Although emerging market ETF investing has become more popular as of late, some countries are having significant trouble retaining assets. Brazil, for example, was once an investor darling, attracting not only assets from being a member of the BRIC bloc, but a significant amount of dollars in its own right as well.
That is because Brazil arguably offers several advantages when compared to many of the other main emerging market nations. Geopolitical risks are pretty much non-existent in the South American sphere while the country is a major—and well diversified—commodity producer.
This is in stark contrast to the rest of the bloc, all of which have significant political issues either within their borders or just beyond their doorsteps. Meanwhile, India and China aren’t exactly commodity powerhouses while Russia can only boast—albeit impressive amounts—of natural gas and oil.
Despite these positives, sentiment has begun to change regarding Brazil. The nation has somewhat of an inflation problem although rates are in-check even with a lower benchmark rate (read The Comprehensive Guide to Brazil ETFs).
However, the move to cut the benchmark Selic rate, although it has jumpstarted the economy, has boosted fears over further credit expansion to high risk customers. Recent data suggests that consumer credit default rates are slowly rising while the amount of both consumer and commercial loans look to rise about 20% this year.
Given this, there is growing speculation over the quality of Brazil’s growth, and further questions over how long this can be maintained. Add in weakened commodity prices across the board and a bearish case for Brazil can certainly be made in the short term (see The Seven Biggest International Equity ETFs).
This is further evidenced by ETF outflows from the space as the most popular Brazil ETF, the iShares MSCI Brazil Index Fund (EWZ - ETF report) , has seen over $1.4 billion flow out of the fund so far this year.

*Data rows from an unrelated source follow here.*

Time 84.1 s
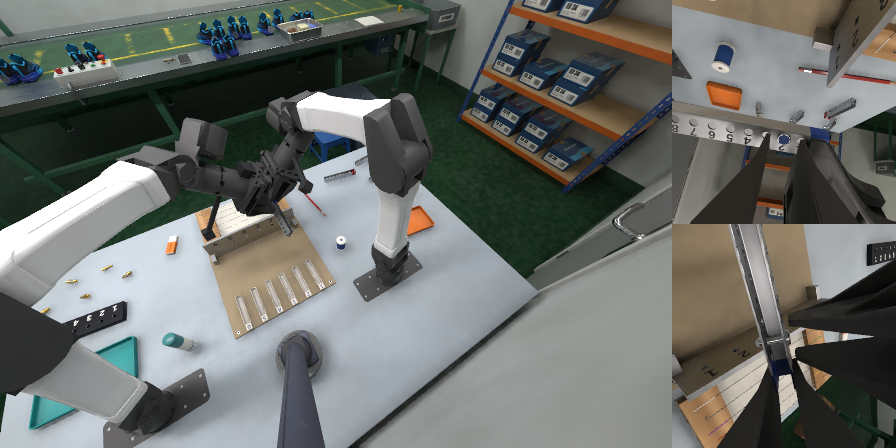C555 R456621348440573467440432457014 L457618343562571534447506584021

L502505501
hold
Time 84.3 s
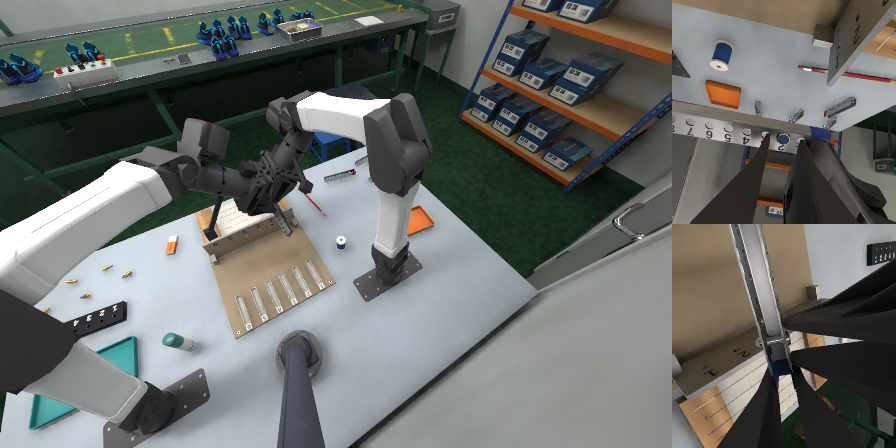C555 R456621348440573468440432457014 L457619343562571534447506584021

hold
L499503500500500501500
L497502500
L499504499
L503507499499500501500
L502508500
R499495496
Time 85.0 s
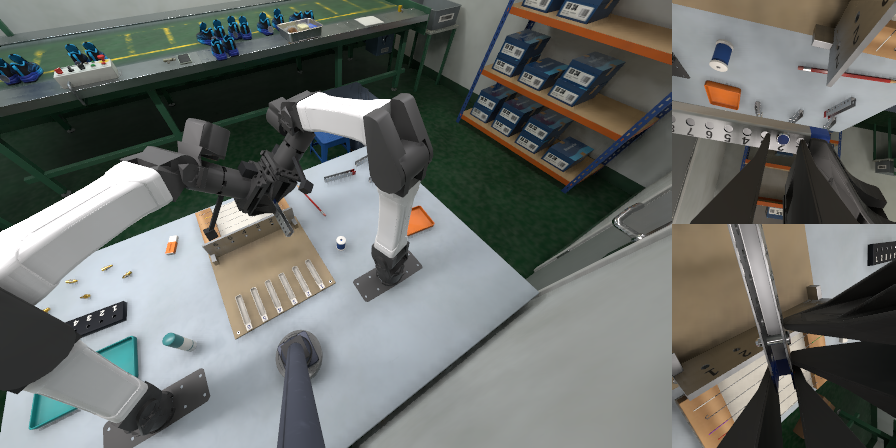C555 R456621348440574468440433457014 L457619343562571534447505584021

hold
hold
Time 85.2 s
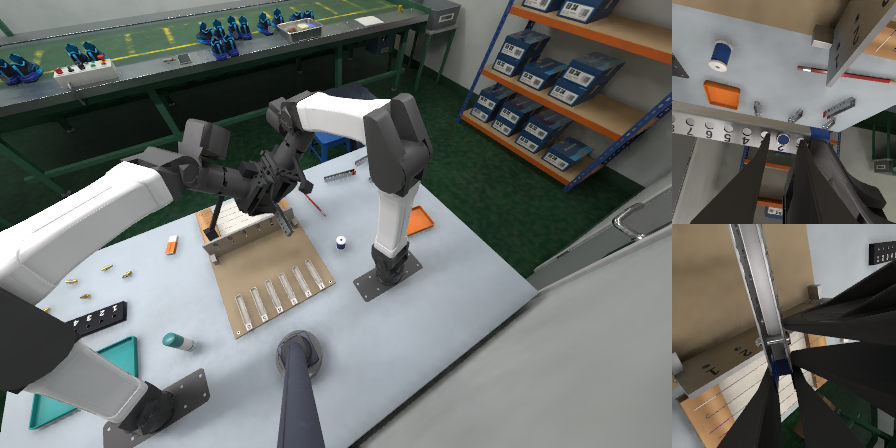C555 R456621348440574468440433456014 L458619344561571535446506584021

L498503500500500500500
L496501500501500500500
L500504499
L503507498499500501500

In fact, among country specific ETFs, this is easily the worst performance, leaving the next closest country-specific fund, Hong Kong’s EWH, in the dust by over $1 billion.
However, it should be noted that the rest of the Brazil ETF category is slightly more positive in terms of asset fund flows. Only two other funds are seeing year-to-date outflows—BRAF and BRAQ—while three are solidly in the green, including a $20 million gain for the Brazil Small Cap ETF (BRF - ETF report) .
Unfortunately, even these positive moves in asset flows have been reversed in the second quarter as all the major Brazil ETFs have seen outflows in this recent time period. In fact, the leader so far in Q2 for Brazil ETFs in outflows has been BRF, suggesting that some investors are giving up on all Brazil ETFs, at least in the short-term (read Brazil Small Cap ETF Showdown).
Who Is Picking Up The Slack?
Instead, some other Latin American ETFs have seen solid inflows in place of Brazil. The iShares MSCI Chile Index Fund (ECH - ETF report) has added about $120 million in assets so far this year while the Global X FTSE Colombia 20 ETF (GXG - ETF report) has put on about $47 million as well.
Even the iShares MSCI Mexico Index Fund (EWW - ETF report) has added about $27 million so far this year including a robust $112.5 million in the second quarter alone. Seemingly, only Peru joined Brazil in terms of Latin American asset losses so far in 2012.
Unsurprisingly, the performance of some of the Brazil ETFs has been lackluster in this asset losing environment. EWZ has added about 2.1% so far in this year, although some of the small cap and sector specific funds have added double digits so far in 2012.
However, EWZ is probably the best comparison to other country specific products and in this realm the Brazil ETF has been handily beaten so far this year. ECH has added 15.4% so far in 2012, while GXG has added nearly 27% as well (read Three Overlooked Emerging Market ETFs).
Clearly, part of the reason for why investors have flowed out of Brazil ETFs has been to target other nations in the region which have performed much better this year. These smaller countries haven’t had the same level of foreign investor interest nor have they experienced nearly the same level of credit booms.
Due to this, they have been able to avoid some of the excesses that are currently plaguing the Brazilian economy. Furthermore, economies like Chile and Colombia have seen better results out of their main commodities, so there has definitely been a luck component as well (see more in the Zacks ETF Center).
Either way, it looks as though in the Latin American ETF world, the move is decidedly away from Brazil and towards other economies in the region. Not only have these countries performed better so far in 2012, but they have also seen more in inflows, suggesting that their gains may be more durable, especially if more investors continue to pile into these regional economies.